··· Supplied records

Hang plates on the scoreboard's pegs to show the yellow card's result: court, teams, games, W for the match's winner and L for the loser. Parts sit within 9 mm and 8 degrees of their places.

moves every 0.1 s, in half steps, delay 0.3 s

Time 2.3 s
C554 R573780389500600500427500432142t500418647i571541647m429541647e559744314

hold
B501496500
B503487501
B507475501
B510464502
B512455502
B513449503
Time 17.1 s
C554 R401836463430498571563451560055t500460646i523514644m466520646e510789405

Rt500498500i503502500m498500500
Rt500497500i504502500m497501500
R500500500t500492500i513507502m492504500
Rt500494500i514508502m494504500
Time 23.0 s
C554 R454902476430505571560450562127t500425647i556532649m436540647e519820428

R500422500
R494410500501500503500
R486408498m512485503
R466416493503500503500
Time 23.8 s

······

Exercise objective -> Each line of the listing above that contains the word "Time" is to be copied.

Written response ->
Time 2.3 s
Time 17.1 s
Time 23.0 s
Time 23.8 s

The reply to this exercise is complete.